A view from America: Living in the age of COVID-19 and where things go from here
To say that America has struggled to cope with the COVID-19 pandemic is something of an understatement. With well over 3 million infections and 130 thousand deaths – and the numbers continuing to rise – we’re unfortunately at the top of the league tables in terms of countries affected by the pandemic. Explanations for the poor response are plentiful and well-publicized. Leadership and messaging from the federal government has been generally judged to be poor, with President Trump seemingly more concerned about the economic impact of shutdowns than with health and safety. The decentralized system of government in the US – with authority for most decisions connected with pandemic response resting with local decision makers – makes it challenging to formulate and execute a cohesive response policy. These factors, combined with the fact that the country simply wasn’t well prepared to deal with a pathogenic threat of this nature, has resulted in the current predicament.
So now, five months into the pandemic, having absorbed a second wave of the virus that saw spiking infection rates in badly affected areas, such as California, Texas and Florida, what next? Certainly, there has been an acceptance (grudging, in some cases) of elevated caution levels throughout the country, as localities seek to avoid becoming the next hot spot. Two months ago, walking into the grocery store, it was rare to see people in masks. Now, most stores are requiring them. This of course is for the good, but there are two key unanswered questions that will determine the course of the disease in the next several months and the response to it. One, will younger Americans, seen by some as a key driver of spiking infections, change behavior and limit social interaction? And two, will the death rate spike (to-date, it has remained relatively muted during the second wave)?

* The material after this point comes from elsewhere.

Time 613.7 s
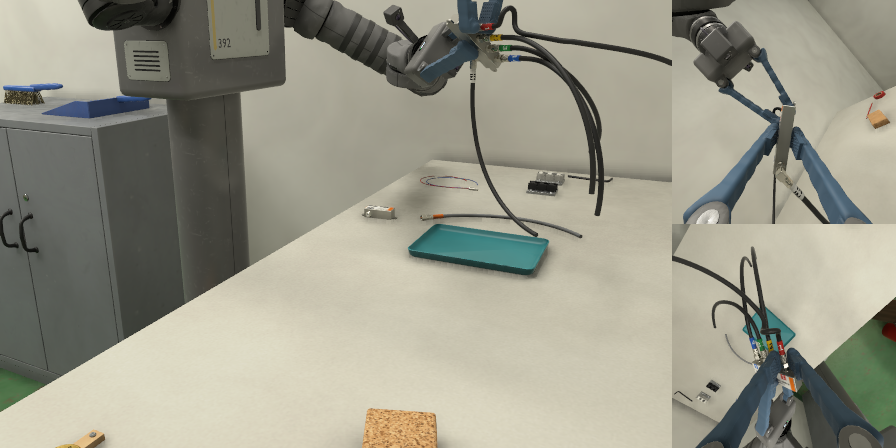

And the impact? It likely means living in the ’90 percent’ economy for far longer than we thought or hoped. The prospects for a return to economic growth surely are far dimmer than they were just a month or two ago, as evidenced by the grim report of a 33% decline in year-on-year GDP in the second quarter. It will be harder for those who lost jobs to get rehired and many more may soon join the ranks of the unemployed. Moreover, daily lives will continue to be disrupted in ways we’re now pretty much used to, but certainly not enjoying – far less social activity, limited or no travel, disrupted schools for children. These are just some of the most notable impacts of the ongoing crisis. More than that though, at this point it seems that people are simply prepared to live in the new status quo indefinitely – fifty-odd thousand new cases a day, a thousand or more deaths – ho-hum, such is life now. It obviously begs the question of when will it end? A vaccine or therapeutic would be a game-changer, but in the near or even medium term the answer is not obvious.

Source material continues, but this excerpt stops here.